A few things worth noting about this skeleton:

GstBase.BaseTransform is the right base class for an in-place filter — one that receives a buffer, modifies it by attaching metadata, and passes it downstream. We override do_transform_ip rather than do_transform because we’re not allocating a new output buffer.

__gstmetadata__ and __gsttemplates__ are not optional. GStreamer won’t register the element without them. The caps string video/x-raw(memory:NVMM) tells GStreamer this element works with NVIDIA memory, which is essential for staying on-GPU in a DeepStream pipeline.
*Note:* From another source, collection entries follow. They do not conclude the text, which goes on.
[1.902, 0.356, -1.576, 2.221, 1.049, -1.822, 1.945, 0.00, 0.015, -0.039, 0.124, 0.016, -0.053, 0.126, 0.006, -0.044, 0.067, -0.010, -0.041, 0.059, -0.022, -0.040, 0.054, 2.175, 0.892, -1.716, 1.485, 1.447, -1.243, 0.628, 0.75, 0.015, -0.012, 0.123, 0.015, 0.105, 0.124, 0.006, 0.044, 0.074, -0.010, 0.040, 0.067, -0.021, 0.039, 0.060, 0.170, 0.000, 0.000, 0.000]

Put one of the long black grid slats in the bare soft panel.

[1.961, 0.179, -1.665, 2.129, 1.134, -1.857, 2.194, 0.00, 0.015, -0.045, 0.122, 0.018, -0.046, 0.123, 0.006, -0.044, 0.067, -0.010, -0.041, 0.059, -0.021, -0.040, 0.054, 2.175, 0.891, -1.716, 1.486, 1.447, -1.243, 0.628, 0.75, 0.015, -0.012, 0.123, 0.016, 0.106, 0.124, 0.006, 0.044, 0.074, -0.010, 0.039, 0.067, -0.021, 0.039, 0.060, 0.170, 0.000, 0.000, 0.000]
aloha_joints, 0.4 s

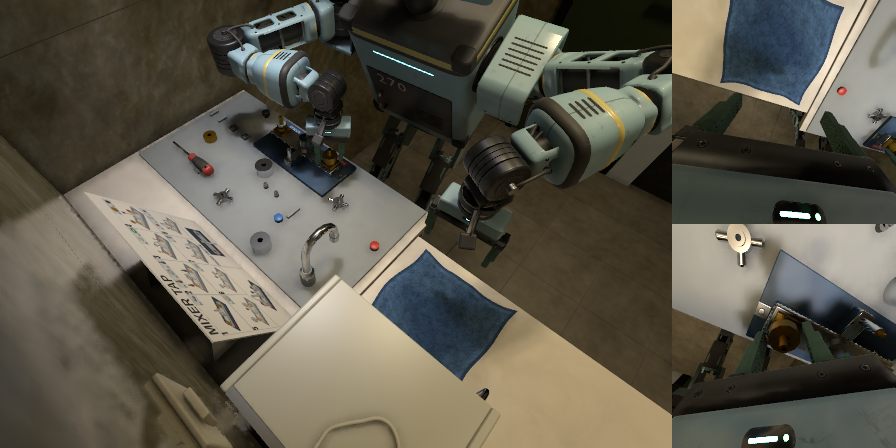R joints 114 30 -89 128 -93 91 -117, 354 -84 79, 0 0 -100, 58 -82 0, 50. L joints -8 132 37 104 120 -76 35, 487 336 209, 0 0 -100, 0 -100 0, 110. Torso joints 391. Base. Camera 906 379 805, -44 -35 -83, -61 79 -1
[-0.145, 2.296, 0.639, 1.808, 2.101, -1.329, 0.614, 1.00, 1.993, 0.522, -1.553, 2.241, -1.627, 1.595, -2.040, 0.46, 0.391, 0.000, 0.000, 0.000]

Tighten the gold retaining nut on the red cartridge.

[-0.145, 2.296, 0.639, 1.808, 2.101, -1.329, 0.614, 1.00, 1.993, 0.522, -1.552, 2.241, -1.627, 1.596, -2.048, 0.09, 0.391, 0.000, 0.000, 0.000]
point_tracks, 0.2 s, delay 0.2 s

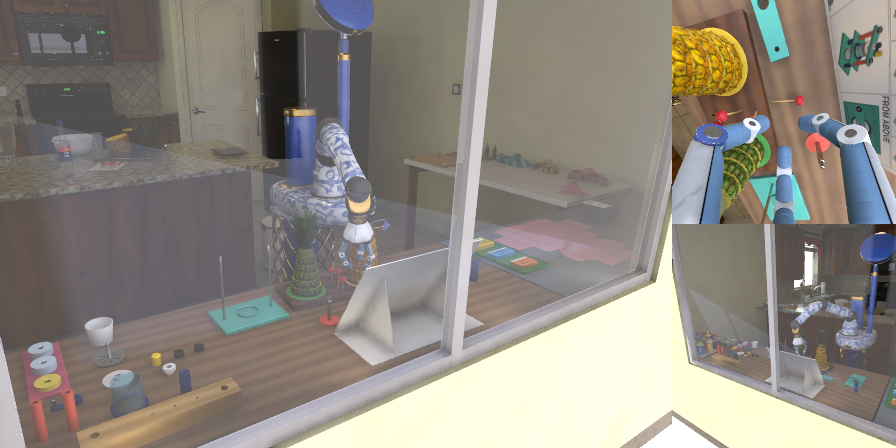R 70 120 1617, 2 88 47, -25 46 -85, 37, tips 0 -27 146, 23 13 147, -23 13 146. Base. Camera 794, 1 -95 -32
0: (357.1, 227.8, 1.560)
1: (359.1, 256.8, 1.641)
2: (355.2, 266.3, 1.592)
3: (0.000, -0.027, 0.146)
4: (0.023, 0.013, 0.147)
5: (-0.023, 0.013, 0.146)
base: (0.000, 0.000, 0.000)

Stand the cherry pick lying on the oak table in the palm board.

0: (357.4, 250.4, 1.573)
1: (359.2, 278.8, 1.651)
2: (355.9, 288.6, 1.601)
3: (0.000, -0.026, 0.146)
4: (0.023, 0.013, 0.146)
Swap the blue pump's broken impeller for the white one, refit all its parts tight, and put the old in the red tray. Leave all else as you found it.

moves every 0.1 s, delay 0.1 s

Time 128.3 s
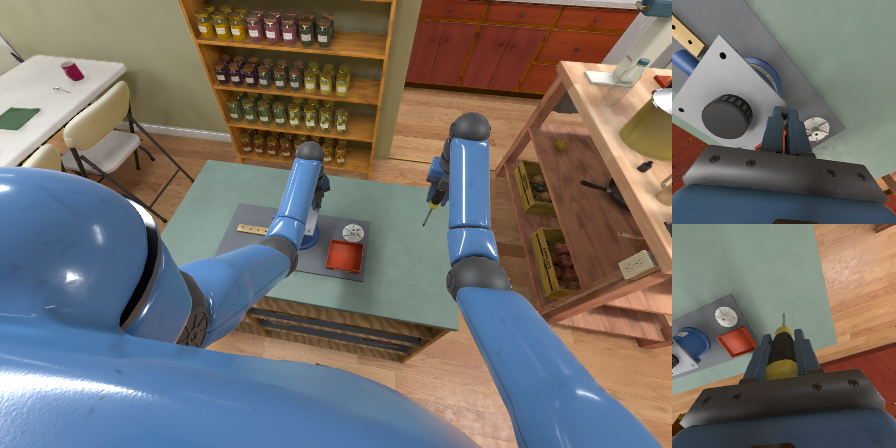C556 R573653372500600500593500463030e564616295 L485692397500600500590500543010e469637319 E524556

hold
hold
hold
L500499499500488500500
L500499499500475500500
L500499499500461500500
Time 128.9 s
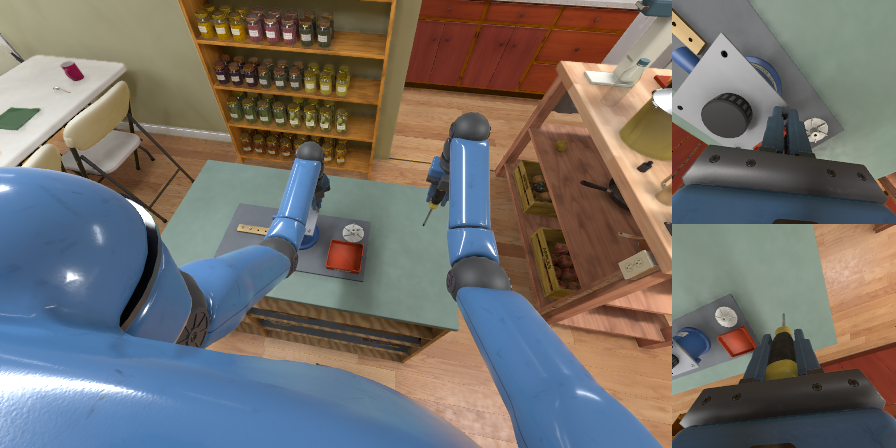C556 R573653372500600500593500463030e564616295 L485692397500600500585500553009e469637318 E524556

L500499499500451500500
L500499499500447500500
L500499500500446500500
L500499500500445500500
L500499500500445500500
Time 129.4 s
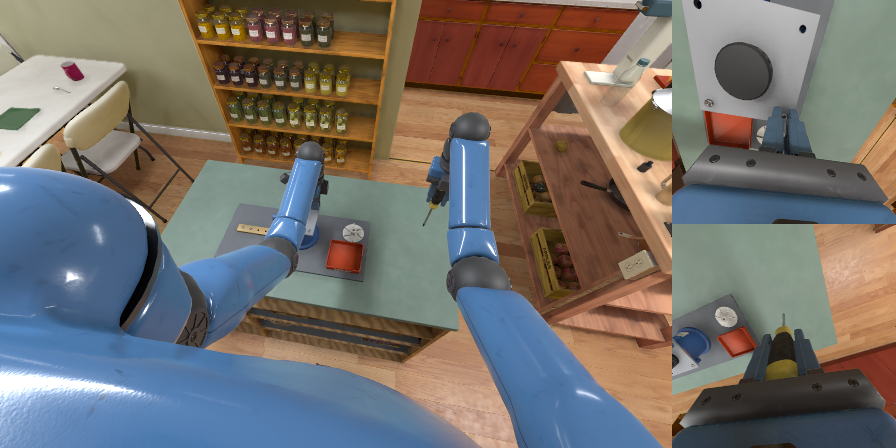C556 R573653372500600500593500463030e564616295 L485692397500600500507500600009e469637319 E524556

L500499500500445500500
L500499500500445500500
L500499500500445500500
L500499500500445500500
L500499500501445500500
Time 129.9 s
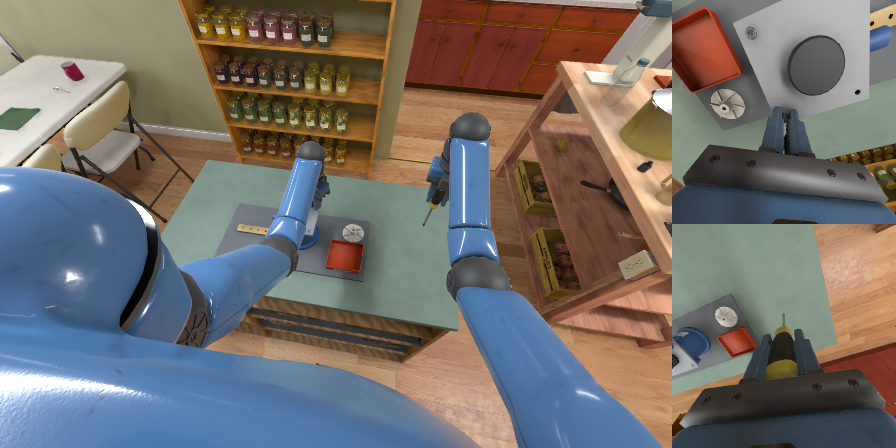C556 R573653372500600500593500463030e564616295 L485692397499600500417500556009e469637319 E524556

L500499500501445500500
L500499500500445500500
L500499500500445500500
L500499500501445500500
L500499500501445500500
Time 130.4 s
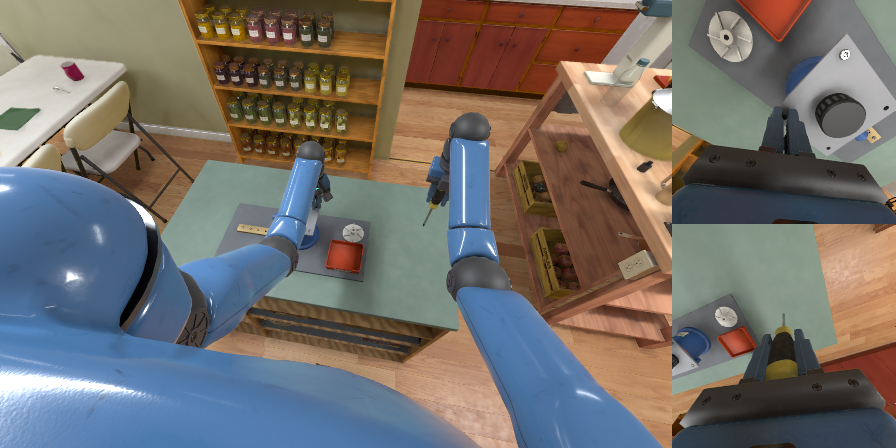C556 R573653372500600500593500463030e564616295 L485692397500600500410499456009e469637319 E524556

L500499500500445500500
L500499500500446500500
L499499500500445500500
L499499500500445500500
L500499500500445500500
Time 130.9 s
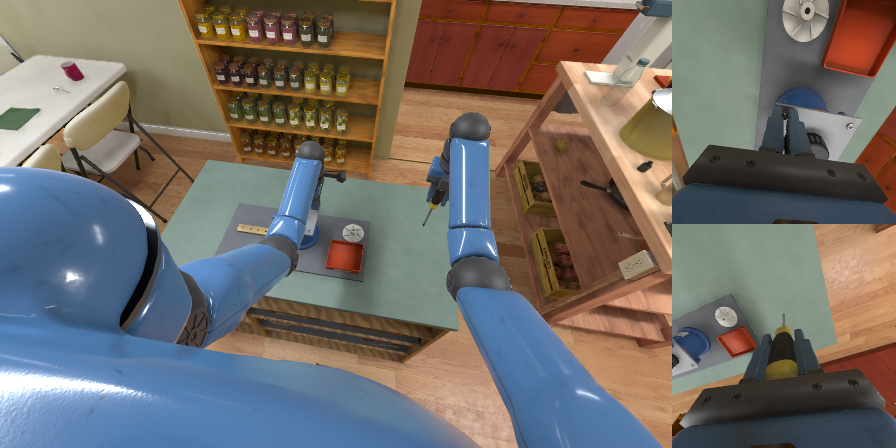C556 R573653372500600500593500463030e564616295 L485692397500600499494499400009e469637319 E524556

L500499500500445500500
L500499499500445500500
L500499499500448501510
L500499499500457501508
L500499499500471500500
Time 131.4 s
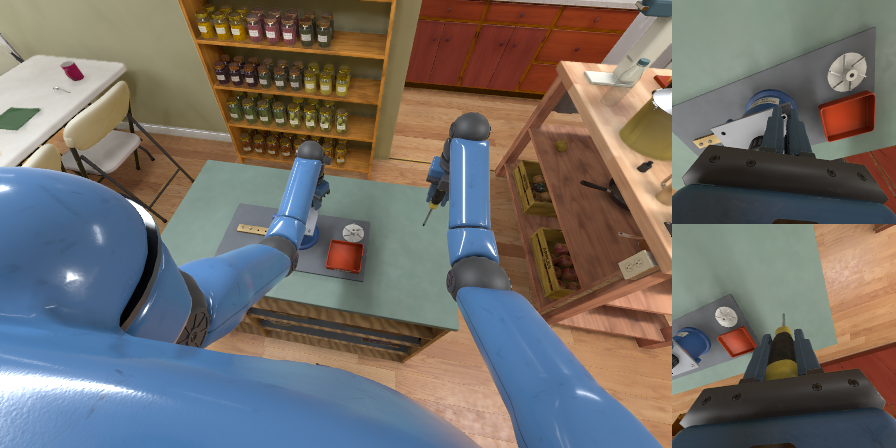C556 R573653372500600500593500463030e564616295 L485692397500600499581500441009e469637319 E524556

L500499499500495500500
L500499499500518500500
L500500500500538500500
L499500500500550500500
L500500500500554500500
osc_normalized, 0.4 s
__gproperties__ exposes model-engine and confidence-threshold as first-class GStreamer properties, which means you can set them from a gst-launch command line or from Python pipeline code without touching the source.

The final two lines are required for registration: GObject.type_register registers the class with the GObject type system, and __gstelementfactory__ tells GStreamer the element name, rank, and class to instantiate. Without both, the plugin file will be found but the element will not be available for use in a pipeline.